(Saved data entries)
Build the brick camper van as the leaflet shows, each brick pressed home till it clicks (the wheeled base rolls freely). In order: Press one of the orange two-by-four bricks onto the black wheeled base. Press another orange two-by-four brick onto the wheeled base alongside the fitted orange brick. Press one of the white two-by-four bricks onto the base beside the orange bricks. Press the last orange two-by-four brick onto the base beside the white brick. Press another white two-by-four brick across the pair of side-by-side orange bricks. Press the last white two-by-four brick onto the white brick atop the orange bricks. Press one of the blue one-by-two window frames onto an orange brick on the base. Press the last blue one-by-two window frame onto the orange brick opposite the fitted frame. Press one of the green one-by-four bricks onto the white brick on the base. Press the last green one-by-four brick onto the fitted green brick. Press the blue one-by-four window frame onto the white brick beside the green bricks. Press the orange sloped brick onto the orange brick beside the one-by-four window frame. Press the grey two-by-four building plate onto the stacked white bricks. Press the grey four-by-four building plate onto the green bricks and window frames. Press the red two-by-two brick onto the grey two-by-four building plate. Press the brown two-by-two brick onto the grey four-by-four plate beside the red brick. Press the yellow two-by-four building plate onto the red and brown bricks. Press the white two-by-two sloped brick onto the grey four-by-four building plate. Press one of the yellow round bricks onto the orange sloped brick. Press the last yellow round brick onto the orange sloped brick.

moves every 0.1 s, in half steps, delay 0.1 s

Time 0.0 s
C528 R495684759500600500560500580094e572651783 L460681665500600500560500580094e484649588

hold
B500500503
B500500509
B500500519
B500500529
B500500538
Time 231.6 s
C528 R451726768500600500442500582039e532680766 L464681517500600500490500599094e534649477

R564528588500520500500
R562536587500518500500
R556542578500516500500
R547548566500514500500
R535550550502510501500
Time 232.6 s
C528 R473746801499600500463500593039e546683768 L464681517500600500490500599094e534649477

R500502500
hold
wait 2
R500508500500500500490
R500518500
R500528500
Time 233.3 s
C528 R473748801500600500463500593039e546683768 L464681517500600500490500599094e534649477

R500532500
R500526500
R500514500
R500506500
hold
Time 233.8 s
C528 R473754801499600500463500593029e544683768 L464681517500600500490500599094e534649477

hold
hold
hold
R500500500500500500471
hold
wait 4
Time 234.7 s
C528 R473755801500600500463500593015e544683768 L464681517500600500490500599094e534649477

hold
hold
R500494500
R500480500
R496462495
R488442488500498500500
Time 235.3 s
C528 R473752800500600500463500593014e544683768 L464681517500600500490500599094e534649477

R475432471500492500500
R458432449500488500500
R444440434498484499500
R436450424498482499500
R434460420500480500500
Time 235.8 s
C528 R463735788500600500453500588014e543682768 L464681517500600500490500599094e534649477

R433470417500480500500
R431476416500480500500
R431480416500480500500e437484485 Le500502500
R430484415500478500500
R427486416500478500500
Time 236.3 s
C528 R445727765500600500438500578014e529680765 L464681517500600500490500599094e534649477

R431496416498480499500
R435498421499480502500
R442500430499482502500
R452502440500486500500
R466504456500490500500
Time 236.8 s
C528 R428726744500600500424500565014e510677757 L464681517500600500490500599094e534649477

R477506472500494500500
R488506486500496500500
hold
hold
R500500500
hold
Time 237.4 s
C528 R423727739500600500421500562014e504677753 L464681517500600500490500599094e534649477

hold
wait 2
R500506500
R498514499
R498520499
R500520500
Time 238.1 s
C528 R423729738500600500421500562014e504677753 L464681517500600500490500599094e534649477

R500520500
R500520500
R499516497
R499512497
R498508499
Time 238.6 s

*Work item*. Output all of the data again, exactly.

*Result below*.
Build the brick camper van as the leaflet shows, each brick pressed home till it clicks (the wheeled base rolls freely). In order: Press one of the orange two-by-four bricks onto the black wheeled base. Press another orange two-by-four brick onto the wheeled base alongside the fitted orange brick. Press one of the white two-by-four bricks onto the base beside the orange bricks. Press the last orange two-by-four brick onto the base beside the white brick. Press another white two-by-four brick across the pair of side-by-side orange bricks. Press the last white two-by-four brick onto the white brick atop the orange bricks. Press one of the blue one-by-two window frames onto an orange brick on the base. Press the last blue one-by-two window frame onto the orange brick opposite the fitted frame. Press one of the green one-by-four bricks onto the white brick on the base. Press the last green one-by-four brick onto the fitted green brick. Press the blue one-by-four window frame onto the white brick beside the green bricks. Press the orange sloped brick onto the orange brick beside the one-by-four window frame. Press the grey two-by-four building plate onto the stacked white bricks. Press the grey four-by-four building plate onto the green bricks and window frames. Press the red two-by-two brick onto the grey two-by-four building plate. Press the brown two-by-two brick onto the grey four-by-four plate beside the red brick. Press the yellow two-by-four building plate onto the red and brown bricks. Press the white two-by-two sloped brick onto the grey four-by-four building plate. Press one of the yellow round bricks onto the orange sloped brick. Press the last yellow round brick onto the orange sloped brick.

moves every 0.1 s, in half steps, delay 0.1 s

Time 0.0 s
C528 R495684759500600500560500580094e572651783 L460681665500600500560500580094e484649588

hold
B500500503
B500500509
B500500519
B500500529
B500500538
Time 231.6 s
C528 R451726768500600500442500582039e532680766 L464681517500600500490500599094e534649477

R564528588500520500500
R562536587500518500500
R556542578500516500500
R547548566500514500500
R535550550502510501500
Time 232.6 s
C528 R473746801499600500463500593039e546683768 L464681517500600500490500599094e534649477

R500502500
hold
wait 2
R500508500500500500490
R500518500
R500528500
Time 233.3 s
C528 R473748801500600500463500593039e546683768 L464681517500600500490500599094e534649477

R500532500
R500526500
R500514500
R500506500
hold
Time 233.8 s
C528 R473754801499600500463500593029e544683768 L464681517500600500490500599094e534649477

hold
hold
hold
R500500500500500500471
hold
wait 4
Time 234.7 s
C528 R473755801500600500463500593015e544683768 L464681517500600500490500599094e534649477

hold
hold
R500494500
R500480500
R496462495
R488442488500498500500
Time 235.3 s
C528 R473752800500600500463500593014e544683768 L464681517500600500490500599094e534649477

R475432471500492500500
R458432449500488500500
R444440434498484499500
R436450424498482499500
R434460420500480500500
Time 235.8 s
C528 R463735788500600500453500588014e543682768 L464681517500600500490500599094e534649477

R433470417500480500500
R431476416500480500500
R431480416500480500500e437484485 Le500502500
R430484415500478500500
R427486416500478500500
Time 236.3 s
C528 R445727765500600500438500578014e529680765 L464681517500600500490500599094e534649477

R431496416498480499500
R435498421499480502500
R442500430499482502500
R452502440500486500500
R466504456500490500500
Time 236.8 s
C528 R428726744500600500424500565014e510677757 L464681517500600500490500599094e534649477

R477506472500494500500
R488506486500496500500
hold
hold
R500500500
hold
Time 237.4 s
C528 R423727739500600500421500562014e504677753 L464681517500600500490500599094e534649477

hold
wait 2
R500506500
R498514499
R498520499
R500520500
Time 238.1 s
C528 R423729738500600500421500562014e504677753 L464681517500600500490500599094e534649477

R500520500
R500520500
R499516497
R499512497
R498508499
Time 238.6 s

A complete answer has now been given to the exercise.